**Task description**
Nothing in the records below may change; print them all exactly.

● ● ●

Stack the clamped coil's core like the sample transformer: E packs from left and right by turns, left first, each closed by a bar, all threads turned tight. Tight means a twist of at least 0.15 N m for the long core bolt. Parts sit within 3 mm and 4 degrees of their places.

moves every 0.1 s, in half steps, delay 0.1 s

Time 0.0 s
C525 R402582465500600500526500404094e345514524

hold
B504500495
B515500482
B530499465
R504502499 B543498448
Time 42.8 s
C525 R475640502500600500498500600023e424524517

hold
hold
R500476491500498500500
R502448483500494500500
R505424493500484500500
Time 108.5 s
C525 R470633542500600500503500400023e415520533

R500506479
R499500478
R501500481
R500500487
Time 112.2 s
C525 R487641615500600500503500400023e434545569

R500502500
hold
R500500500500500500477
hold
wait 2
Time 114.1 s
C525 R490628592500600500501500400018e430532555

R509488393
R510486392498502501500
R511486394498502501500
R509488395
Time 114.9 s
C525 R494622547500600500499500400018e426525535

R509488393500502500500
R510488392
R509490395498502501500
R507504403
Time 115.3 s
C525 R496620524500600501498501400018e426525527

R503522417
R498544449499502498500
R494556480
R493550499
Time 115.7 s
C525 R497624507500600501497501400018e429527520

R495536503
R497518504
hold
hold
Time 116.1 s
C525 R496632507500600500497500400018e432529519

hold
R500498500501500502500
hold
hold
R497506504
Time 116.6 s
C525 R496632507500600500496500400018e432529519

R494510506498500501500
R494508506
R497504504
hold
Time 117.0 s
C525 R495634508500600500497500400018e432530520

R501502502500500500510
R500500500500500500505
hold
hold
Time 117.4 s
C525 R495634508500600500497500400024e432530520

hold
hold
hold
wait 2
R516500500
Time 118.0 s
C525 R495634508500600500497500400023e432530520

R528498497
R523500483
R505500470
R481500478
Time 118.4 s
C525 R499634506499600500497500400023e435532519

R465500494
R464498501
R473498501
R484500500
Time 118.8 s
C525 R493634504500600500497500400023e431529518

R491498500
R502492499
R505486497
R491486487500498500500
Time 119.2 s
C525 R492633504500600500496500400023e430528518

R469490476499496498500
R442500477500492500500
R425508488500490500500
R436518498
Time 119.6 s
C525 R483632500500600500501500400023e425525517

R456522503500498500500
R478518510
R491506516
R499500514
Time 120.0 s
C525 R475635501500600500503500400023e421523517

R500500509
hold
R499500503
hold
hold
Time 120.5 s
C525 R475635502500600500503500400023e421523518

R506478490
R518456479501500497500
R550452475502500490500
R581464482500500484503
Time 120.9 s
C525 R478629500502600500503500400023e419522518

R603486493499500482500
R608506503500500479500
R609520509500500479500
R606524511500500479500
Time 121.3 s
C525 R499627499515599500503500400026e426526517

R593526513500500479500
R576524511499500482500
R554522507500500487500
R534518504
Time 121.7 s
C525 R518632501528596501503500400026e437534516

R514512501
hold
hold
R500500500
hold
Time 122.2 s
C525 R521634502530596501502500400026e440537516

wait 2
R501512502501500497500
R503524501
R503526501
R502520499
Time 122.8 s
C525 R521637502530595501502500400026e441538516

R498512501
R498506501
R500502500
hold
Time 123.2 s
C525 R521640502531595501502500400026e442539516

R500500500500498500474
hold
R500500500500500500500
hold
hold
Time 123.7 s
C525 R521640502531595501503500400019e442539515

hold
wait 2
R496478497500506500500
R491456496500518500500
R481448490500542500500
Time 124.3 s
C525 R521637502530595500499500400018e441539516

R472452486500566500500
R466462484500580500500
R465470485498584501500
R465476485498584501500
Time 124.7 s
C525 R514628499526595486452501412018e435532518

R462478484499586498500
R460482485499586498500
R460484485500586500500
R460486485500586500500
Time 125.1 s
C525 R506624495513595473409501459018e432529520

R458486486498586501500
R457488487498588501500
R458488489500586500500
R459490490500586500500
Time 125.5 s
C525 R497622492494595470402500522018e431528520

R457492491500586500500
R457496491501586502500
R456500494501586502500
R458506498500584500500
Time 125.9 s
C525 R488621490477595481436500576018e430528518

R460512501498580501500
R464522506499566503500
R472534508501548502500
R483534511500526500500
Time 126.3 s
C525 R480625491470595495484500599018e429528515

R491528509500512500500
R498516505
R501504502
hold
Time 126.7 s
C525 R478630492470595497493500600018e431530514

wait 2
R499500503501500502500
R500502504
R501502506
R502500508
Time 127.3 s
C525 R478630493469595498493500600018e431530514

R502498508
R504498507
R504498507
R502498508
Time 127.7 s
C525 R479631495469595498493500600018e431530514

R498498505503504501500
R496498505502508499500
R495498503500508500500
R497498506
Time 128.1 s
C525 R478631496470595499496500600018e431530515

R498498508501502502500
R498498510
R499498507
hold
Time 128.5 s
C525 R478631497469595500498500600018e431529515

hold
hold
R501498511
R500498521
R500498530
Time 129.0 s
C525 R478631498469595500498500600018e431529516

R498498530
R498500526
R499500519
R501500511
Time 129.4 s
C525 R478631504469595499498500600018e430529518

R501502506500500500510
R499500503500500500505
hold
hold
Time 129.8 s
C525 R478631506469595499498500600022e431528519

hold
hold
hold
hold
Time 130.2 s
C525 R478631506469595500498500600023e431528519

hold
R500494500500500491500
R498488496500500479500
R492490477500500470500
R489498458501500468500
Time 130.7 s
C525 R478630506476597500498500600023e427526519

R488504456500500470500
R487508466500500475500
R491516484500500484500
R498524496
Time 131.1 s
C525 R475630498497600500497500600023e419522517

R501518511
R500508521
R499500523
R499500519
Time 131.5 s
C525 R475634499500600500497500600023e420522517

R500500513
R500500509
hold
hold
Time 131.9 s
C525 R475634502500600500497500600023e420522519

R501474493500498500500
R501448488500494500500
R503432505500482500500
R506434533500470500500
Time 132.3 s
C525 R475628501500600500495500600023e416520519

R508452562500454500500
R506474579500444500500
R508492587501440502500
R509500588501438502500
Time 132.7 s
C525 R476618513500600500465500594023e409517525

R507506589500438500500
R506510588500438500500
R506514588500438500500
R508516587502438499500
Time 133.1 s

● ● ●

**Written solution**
Stack the clamped coil's core like the sample transformer: E packs from left and right by turns, left first, each closed by a bar, all threads turned tight. Tight means a twist of at least 0.15 N m for the long core bolt. Parts sit within 3 mm and 4 degrees of their places.

moves every 0.1 s, in half steps, delay 0.1 s

Time 0.0 s
C525 R402582465500600500526500404094e345514524

hold
B504500495
B515500482
B530499465
R504502499 B543498448
Time 42.8 s
C525 R475640502500600500498500600023e424524517

hold
hold
R500476491500498500500
R502448483500494500500
R505424493500484500500
Time 108.5 s
C525 R470633542500600500503500400023e415520533

R500506479
R499500478
R501500481
R500500487
Time 112.2 s
C525 R487641615500600500503500400023e434545569

R500502500
hold
R500500500500500500477
hold
wait 2
Time 114.1 s
C525 R490628592500600500501500400018e430532555

R509488393
R510486392498502501500
R511486394498502501500
R509488395
Time 114.9 s
C525 R494622547500600500499500400018e426525535

R509488393500502500500
R510488392
R509490395498502501500
R507504403
Time 115.3 s
C525 R496620524500600501498501400018e426525527

R503522417
R498544449499502498500
R494556480
R493550499
Time 115.7 s
C525 R497624507500600501497501400018e429527520

R495536503
R497518504
hold
hold
Time 116.1 s
C525 R496632507500600500497500400018e432529519

hold
R500498500501500502500
hold
hold
R497506504
Time 116.6 s
C525 R496632507500600500496500400018e432529519

R494510506498500501500
R494508506
R497504504
hold
Time 117.0 s
C525 R495634508500600500497500400018e432530520

R501502502500500500510
R500500500500500500505
hold
hold
Time 117.4 s
C525 R495634508500600500497500400024e432530520

hold
hold
hold
wait 2
R516500500
Time 118.0 s
C525 R495634508500600500497500400023e432530520

R528498497
R523500483
R505500470
R481500478
Time 118.4 s
C525 R499634506499600500497500400023e435532519

R465500494
R464498501
R473498501
R484500500
Time 118.8 s
C525 R493634504500600500497500400023e431529518

R491498500
R502492499
R505486497
R491486487500498500500
Time 119.2 s
C525 R492633504500600500496500400023e430528518

R469490476499496498500
R442500477500492500500
R425508488500490500500
R436518498
Time 119.6 s
C525 R483632500500600500501500400023e425525517

R456522503500498500500
R478518510
R491506516
R499500514
Time 120.0 s
C525 R475635501500600500503500400023e421523517

R500500509
hold
R499500503
hold
hold
Time 120.5 s
C525 R475635502500600500503500400023e421523518

R506478490
R518456479501500497500
R550452475502500490500
R581464482500500484503
Time 120.9 s
C525 R478629500502600500503500400023e419522518

R603486493499500482500
R608506503500500479500
R609520509500500479500
R606524511500500479500
Time 121.3 s
C525 R499627499515599500503500400026e426526517

R593526513500500479500
R576524511499500482500
R554522507500500487500
R534518504
Time 121.7 s
C525 R518632501528596501503500400026e437534516

R514512501
hold
hold
R500500500
hold
Time 122.2 s
C525 R521634502530596501502500400026e440537516

wait 2
R501512502501500497500
R503524501
R503526501
R502520499
Time 122.8 s
C525 R521637502530595501502500400026e441538516

R498512501
R498506501
R500502500
hold
Time 123.2 s
C525 R521640502531595501502500400026e442539516

R500500500500498500474
hold
R500500500500500500500
hold
hold
Time 123.7 s
C525 R521640502531595501503500400019e442539515

hold
wait 2
R496478497500506500500
R491456496500518500500
R481448490500542500500
Time 124.3 s
C525 R521637502530595500499500400018e441539516

R472452486500566500500
R466462484500580500500
R465470485498584501500
R465476485498584501500
Time 124.7 s
C525 R514628499526595486452501412018e435532518

R462478484499586498500
R460482485499586498500
R460484485500586500500
R460486485500586500500
Time 125.1 s
C525 R506624495513595473409501459018e432529520

R458486486498586501500
R457488487498588501500
R458488489500586500500
R459490490500586500500
Time 125.5 s
C525 R497622492494595470402500522018e431528520

R457492491500586500500
R457496491501586502500
R456500494501586502500
R458506498500584500500
Time 125.9 s
C525 R488621490477595481436500576018e430528518

R460512501498580501500
R464522506499566503500
R472534508501548502500
R483534511500526500500
Time 126.3 s
C525 R480625491470595495484500599018e429528515

R491528509500512500500
R498516505
R501504502
hold
Time 126.7 s
C525 R478630492470595497493500600018e431530514

wait 2
R499500503501500502500
R500502504
R501502506
R502500508
Time 127.3 s
C525 R478630493469595498493500600018e431530514

R502498508
R504498507
R504498507
R502498508
Time 127.7 s
C525 R479631495469595498493500600018e431530514

R498498505503504501500
R496498505502508499500
R495498503500508500500
R497498506
Time 128.1 s
C525 R478631496470595499496500600018e431530515

R498498508501502502500
R498498510
R499498507
hold
Time 128.5 s
C525 R478631497469595500498500600018e431529515

hold
hold
R501498511
R500498521
R500498530
Time 129.0 s
C525 R478631498469595500498500600018e431529516

R498498530
R498500526
R499500519
R501500511
Time 129.4 s
C525 R478631504469595499498500600018e430529518

R501502506500500500510
R499500503500500500505
hold
hold
Time 129.8 s
C525 R478631506469595499498500600022e431528519

hold
hold
hold
hold
Time 130.2 s
C525 R478631506469595500498500600023e431528519

hold
R500494500500500491500
R498488496500500479500
R492490477500500470500
R489498458501500468500
Time 130.7 s
C525 R478630506476597500498500600023e427526519

R488504456500500470500
R487508466500500475500
R491516484500500484500
R498524496
Time 131.1 s
C525 R475630498497600500497500600023e419522517

R501518511
R500508521
R499500523
R499500519
Time 131.5 s
C525 R475634499500600500497500600023e420522517

R500500513
R500500509
hold
hold
Time 131.9 s
C525 R475634502500600500497500600023e420522519

R501474493500498500500
R501448488500494500500
R503432505500482500500
R506434533500470500500
Time 132.3 s
C525 R475628501500600500495500600023e416520519

R508452562500454500500
R506474579500444500500
R508492587501440502500
R509500588501438502500
Time 132.7 s
C525 R476618513500600500465500594023e409517525

R507506589500438500500
R506510588500438500500
R506514588500438500500
R508516587502438499500
Time 133.1 s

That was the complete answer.